Мальчика отпустили — он упал безвольно, как мешок с костями. Только слабый стон выдал, что он еще жив.
— Расскажи, Турог, — приказал Болдог.
— Значт, эт самое, — шмыгнул носом орк. — Вчерась ночью вас тут не было, а мы разглядели костры на вершинах-то: одна вон там, поближе горка, а другие две уже оттуда было видать. Ну, побегли, значит, туда… Ага, сперва никого не нашли, а потом волков по следу пустили — они нам этого крысеныша и доставили, — орк пнул паренька ботинком в бедро.
— И что? — спросил Айо, командир знамени Медведей.
— А вот что: он тут строил из себя героя, но под конец все нам выложил… Ночью прискакал какой-то охляп… Он не знает, кто, но в деревне все аж на голову встали. Отец велел мальчишке подниматься на гору да запалить поленницу, которую там загодя приготовили. Более он ничего не знает, знал бы — сказал…
— Вы, конечно… — Ильвэ сглотнул слюну. — Уже… побывали в этой деревне?
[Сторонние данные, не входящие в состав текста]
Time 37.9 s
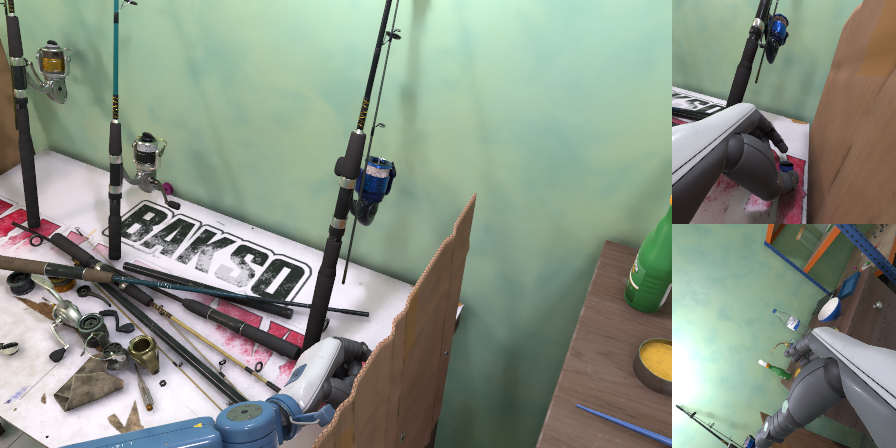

— А то! Деревня пуста, как выеденный орех. Две другие в округе — тож. Если б этот дурачок не задержался полюбоваться кострами, мы бы и его не зацапали. Дозвольте облаву с волками?
— Погодите, — сказал Илльо. — Есть еще кое-что…
— Отведите щенка на край лагеря да повесьте повыше, — приказал Болдог. — Теперь с ним уже нечего делать. Так что у тебя, господин айкъет'таэро?
Илльо открыл было рот, но посмотрел в желтые, с узкой щелочкой зрачка, глаза Болдога — и промолчал.
Мальчика, уже безучастного ко всему, вытащили из палатки, пропустив внутрь еще четверых корна-таэри, оторванных от дел и потому страшно злых, и Мэрдигана.
— А Тхурингвэтиль уже вернулась?
— Нет.
— Сука. Как раз когда она нам нужна. Лучше не придумаешь…
Сам того не заметив, Болдог назвал фаэрнэ той кличкой, что дал ей Берен.
— Значит, — жестко заключил Айо, — в тот самый момент, когда мы выдвигаемся для удара и наиболее уязвимы — у нас за спиной поднимается мятеж?
Все взгляды уперлись в Мэрдигана.
— Что ты знаешь об этом, горец? Говори, о чем ты стакнулся со своим князьком?
— Ни о чем! — Финвег Мэрдиган сделал шаг назад. — Он ничего мне не говорил, даже не подходил ко мне!
— Сомневаюсь я, — Болдог похлопывал кнутом по голенищу сапога. — Сильно я сомневаюсь, Мэрдиган! Тебе придется очень постараться, чтобы разубедить меня в этом!
— Болдог, остановись! — приказал Илльо. — Что ты собираешься сделать?
— Что сделать? Поговорить с нашим корнаном по душам, вот что.
— А ты подумал о его людях? Что они станут делать, если узнают, что мы взяли в застенок их командира?
— Всех туда. Чего проще, — посоветовал Тильх.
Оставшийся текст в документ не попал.